Second, IT personnel are, by nature and vocation, extremely literal. They have a tendency to answer questions in the most literal sense as opposed to the answering the spirit of the question, which is what underwriters are seeking.
For instance, an information security specialist at a very large bank answered, “no” to the question, “Do you have a formal security program in place?” Having met the fellow previously I called him to ask why he answered “no” when I knew they had all the policies and procedures in place and then some. His response: “We don’t have ‘a’ formal security policy, we actually have three, one for headquarters, one for the ATM’s and one for the branches.”
In another instance, when asked if backup tapes were “always” stored offsite, the IT respondent answered “no.” Upon further investigation it was discovered that three years earlier, during a statewide blizzard, the company had been unable to ship the tapes offsite.
Pricing and underwriting a cyber policy sometimes doesn’t make sense.
Another challenge with cyber applications is endemic to the rating methodology itself. The largest share of the loss dollars paid by carriers has been to satisfy the state notification laws. These require that notification be given to individuals where their personal identifiable information (PII) may have been compromised. Therefore, the insurers should be rating off the real exposure – the amount of PII an insured maintains.
Instead, however, insurance carriers typically use revenues as a rating basis. This may or may not have a relation to the real exposure to loss. There is a tremendous difference in exposure, for instance, between a hospital and a manufacturer with the same revenue. This is analogous to rating property insurance off revenues. It makes a big difference in the property insurance if the organization leases or owns the building.

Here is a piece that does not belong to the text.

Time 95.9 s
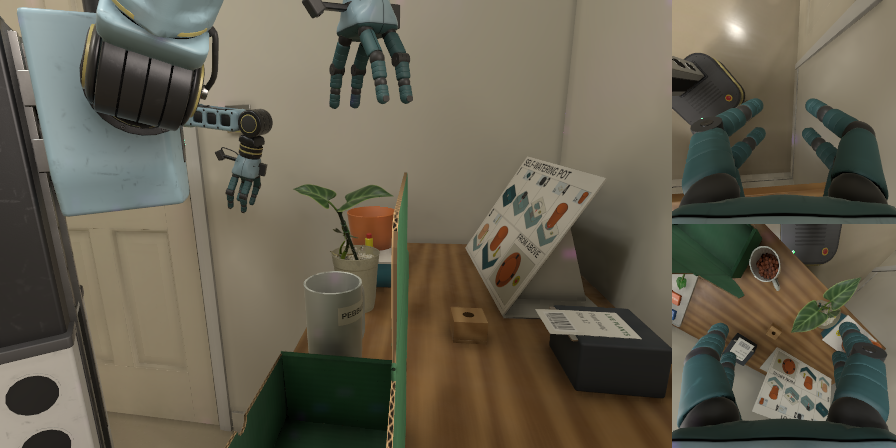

In any event, insurance underwriters are now trying to ferret out the true amount of PII maintained by the prospect and rate the account based on the real exposure. Some applications are now specifically asking this question. This is a difficult number to obtain for most organizations, but one that will go a long way to reducing the cost of cyber insurance, even if it is only an estimate.
How do you overcome obstacles in completion of a cyber application?

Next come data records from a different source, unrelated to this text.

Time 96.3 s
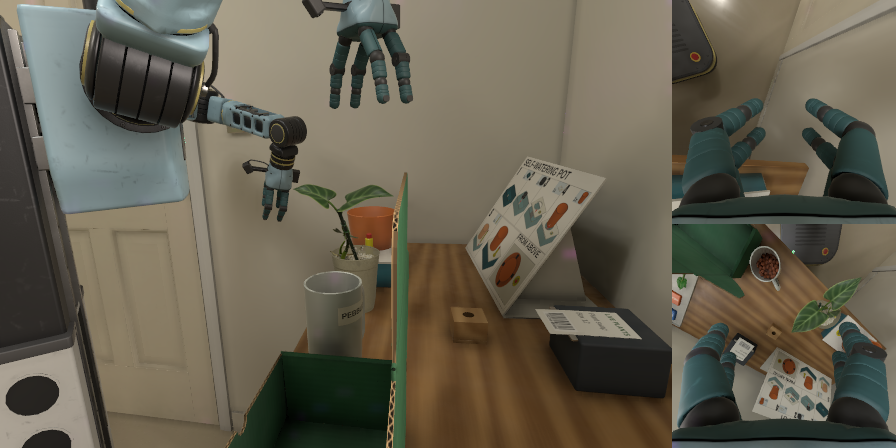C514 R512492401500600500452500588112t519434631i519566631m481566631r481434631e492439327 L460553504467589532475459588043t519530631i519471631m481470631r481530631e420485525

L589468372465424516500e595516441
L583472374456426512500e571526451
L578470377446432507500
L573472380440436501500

So how do you break past the obstacles of completing a cyber application? The easiest answer is – You don’t! With cyber coverage, it is not unusual to approach a few carriers for a ballpark figure prior to completing an application. Typically, a good, experienced underwriter can give a relatively accurate estimate of the terms, including cost based on a website review and revenue.
In this way, cyber, which in most cases may be a new coverage, can be presented in conjunction with other coverages such as the Property and Casualty or the Directors and Officers renewal proposals. The insured can then make a determination as to whether they are interested in purchasing the coverage at that estimated price without the hassle of completing an application.
The second answer as to how you overcome these obstacles relates to the pervasiveness of the problem cyber coverage addresses. Privacyrights.org or dbloss.org can be checked for past cyber losses (and great claims examples), or you can open your daily newspaper and often see a report on the most recent cyber event. It is prudent for any organization to make an informed business decision as to whether to purchase this coverage.
Even the SEC’s Division of Corporation Finance has issued guidance for the disclosure of cyber security risks and cyber incidents in SEC filings. So, although troublesome, it is now time for organizations to consider cyber coverage, which to get bindable terms, requires an application.